Russian and American autoworkers know the score. Class war is heating up in both countries.  In the States, auto union are fighting against the “two-tier wage system” which looks to slash staring wages by half. In Russia, autoworkers are increasingly understanding their labor power and are putting collective pressure on automakers. This pressure is expected to grow.  As Aleksey Etmanov, the leader of a Ford auto union in St. Petersburg, said in a recent interview,

The creation of trade unions will increase. Even now there is simply a wave of new trade unions appearing. Today in our trade union there are approximately 1000 people, this is half of the workers of plant. In Taganrog the works manager hides in order not to obtain information about the creation of the trade union. Certainly, the pressure everywhere is being stepped up, and repression from the side of employers is increasing, they are sacking activists. Nowhere do the employers want to live according to the law (including Russia) but we are fighting back. In Toyota in the Petersburg area the manager, who, by the way, went there from “Ford”, is himself putting the workers in such conditions that we are confident, that very soon there will a trade union there too.

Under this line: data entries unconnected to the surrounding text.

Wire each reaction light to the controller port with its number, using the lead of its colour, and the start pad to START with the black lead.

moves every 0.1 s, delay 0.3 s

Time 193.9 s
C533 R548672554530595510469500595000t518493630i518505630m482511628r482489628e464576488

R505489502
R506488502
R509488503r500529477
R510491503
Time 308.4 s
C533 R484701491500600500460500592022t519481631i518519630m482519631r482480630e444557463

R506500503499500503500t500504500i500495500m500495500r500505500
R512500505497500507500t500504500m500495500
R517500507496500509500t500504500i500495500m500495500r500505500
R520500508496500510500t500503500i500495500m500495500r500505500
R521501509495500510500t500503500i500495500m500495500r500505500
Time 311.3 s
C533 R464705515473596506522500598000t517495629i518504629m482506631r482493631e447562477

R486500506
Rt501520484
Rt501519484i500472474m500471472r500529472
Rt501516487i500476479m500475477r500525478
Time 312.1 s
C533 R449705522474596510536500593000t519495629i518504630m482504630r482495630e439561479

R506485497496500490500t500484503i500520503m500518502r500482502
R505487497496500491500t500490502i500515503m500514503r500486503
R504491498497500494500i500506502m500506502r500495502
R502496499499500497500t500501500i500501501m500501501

We are actively participating in the setting up of new trade unions in other factories of our industry, and we are developing inter-district unions of the Russian automobile industry, which, according to our plans, will be linked up as members of an organization covering all the car factories of the country, and we think we can do this towards the middle of next year. The Ford trade unionists are the most experienced elements in this association, and without us, probably the association would not have appeared. But all over the world the car workers trade unions are the strongest. The joint-combine committee draws nearer…

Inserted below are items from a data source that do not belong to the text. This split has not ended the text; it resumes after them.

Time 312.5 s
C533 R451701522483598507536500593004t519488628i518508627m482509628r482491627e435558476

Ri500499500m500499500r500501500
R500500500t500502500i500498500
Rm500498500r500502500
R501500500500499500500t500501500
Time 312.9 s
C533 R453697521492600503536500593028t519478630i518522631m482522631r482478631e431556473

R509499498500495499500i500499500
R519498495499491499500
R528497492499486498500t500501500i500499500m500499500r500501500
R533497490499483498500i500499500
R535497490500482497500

It is clear that the strength of the union is not only in the individual enterprise but is also in all the surrounding workplaces. Therefore we want to be combined with other trade unions, both with the Russian and in other countries. In particular, we closely collaborate with the international association of metalworkers. Now our interests can also be represented abroad. For example, when we struck, our American friends came to examine the headquarters of company “Ford” in Detroit…

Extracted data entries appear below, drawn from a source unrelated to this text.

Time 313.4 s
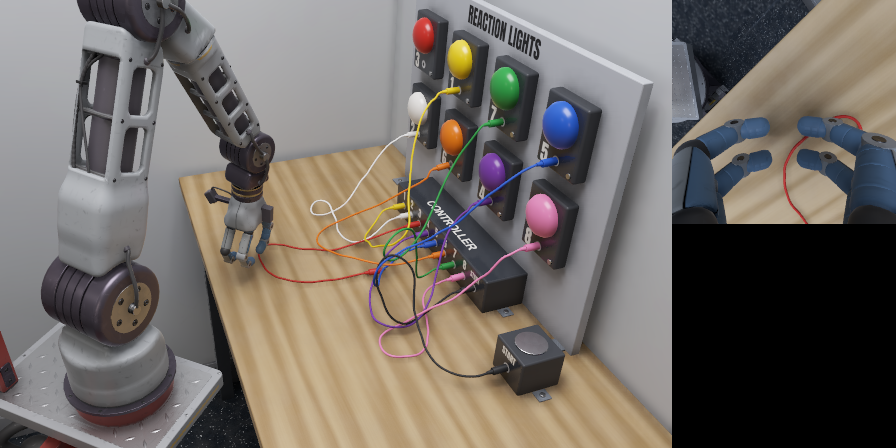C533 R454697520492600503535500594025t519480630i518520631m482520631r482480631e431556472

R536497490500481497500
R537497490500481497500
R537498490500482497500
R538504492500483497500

I highly recommend reading all of Etmanov’s interview on In Defense of Marxism.

Finally, its not just Russian autoworkers who are organizing.  So are Russian prisoners.  ON July 6 over 100 former Russian political prisoners gathered for the First Congress of Political Prisoners in Moscow. The result was the formation of the Union of Prisoners, which in the words of Edward Limonov, “will gather, not only political prisoners, but will defend the rights of all prisoners and ex-prisoners.” Limonov also proposes the creation of A Day of Prisoners for September 14.  He also plans on turning his National Bolshevik Party toward organizing prisoners.  Limonov clearly knows his history.  Prison is indeed a transformative revolutionary experience.  Any bonafide Old Bolshevik did a stint in prison or exile.  Prison hardened the Bolshevik soul and spirit.  Apparently many of Limonov’s young charges are undergoing the same process. As Limonov says of Aleksei Makarov, who was recently released from prison. “Aleksei wasn’t yet 18 when he was arrested two years ago. He grew greatly in prison.”

If the Natsbol’s slogan is indeed “Yes, to death!” then nothing will harden that political will more than prison.

Russian prisons are of course nightmares.  They always have been and continue to be so.  For a run down on the conditions in prisons and the treatment of prisoners in Russia, I recommend checking out Robert Amsterdam’s excellent coverage of the issue. In particular, check out Grigory Pasko’s three part series “Life Behind Bars.”